Church Use: Stage piano

Features: The last time I had a stage piano was probably 10 years ago … and it had a floppy drive, no MIDI capabilities, and made helicopter sounds on patch 100. Needless to say I’ve since become more of a synth player myself, but after spending some time with the PX-5S, I’m thoroughly impressed with the new Casio stage piano.

The Privia PX-5S sports 88 hammer-action keys with 256 notes of polyphony and utilizes the Hex-layers feature of layering up to 6 samples on one patch. Four knobs and six sliders can control a variety of internal effects when using the PX-5S as a standalone keyboard, and can be assigned to control almost anything inside the keyboard. MIDI I/O and USB/MIDI connectors are included on the back panel of the stage piano, and can be used as a controller and a standalone device at the same time. The entire stage piano weighs in at just 24 pounds, (that’s under half the weight of a Yamaha Motif) and runs off an included power supply or 8 AA batteries.

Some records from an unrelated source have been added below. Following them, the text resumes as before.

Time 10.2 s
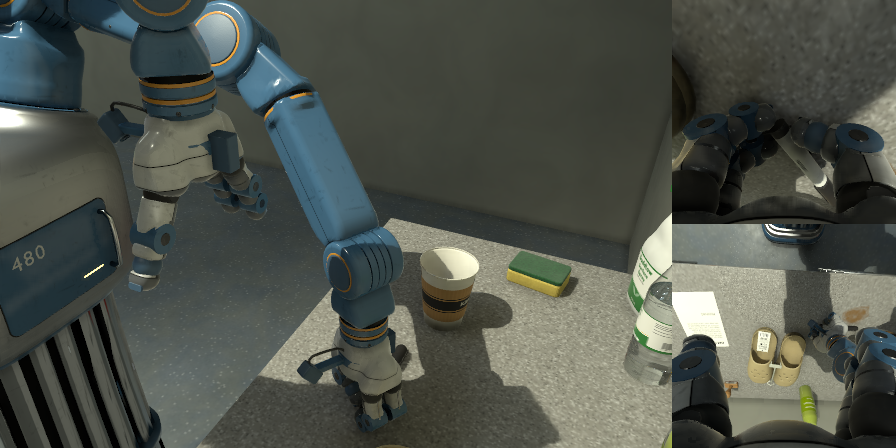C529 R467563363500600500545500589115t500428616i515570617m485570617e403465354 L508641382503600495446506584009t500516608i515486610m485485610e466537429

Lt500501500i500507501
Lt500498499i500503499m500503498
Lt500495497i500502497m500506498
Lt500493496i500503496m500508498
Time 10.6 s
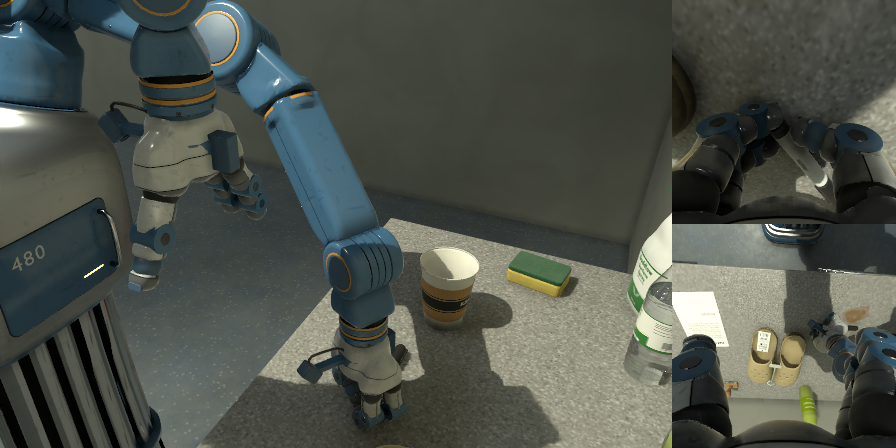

Sound: The full 88-key, hammer-action keyboard is much more than a stage piano. Powered by Casio’s proprietary AiR sound engine, the factory sounds are deep, realistic, and very useable in any worship service. I tend to favor the more mellow piano samples, which the PX-5S nails exceptionally well, in addition to a few electric piano, harpsichord, and clavinet patches. The effects section is quite robust, including reverb, delay, EQ, compression, phaser, chorus, tremelo, auto pan, rotary, ring mod, pitch shifter, and many more. One of the nicest features of the PX-5S’s sound engine is the seamless transition when changing from patch to patch, meaning that when you change from say piano to strings, the piano does not stop sustaining until you let the keys go.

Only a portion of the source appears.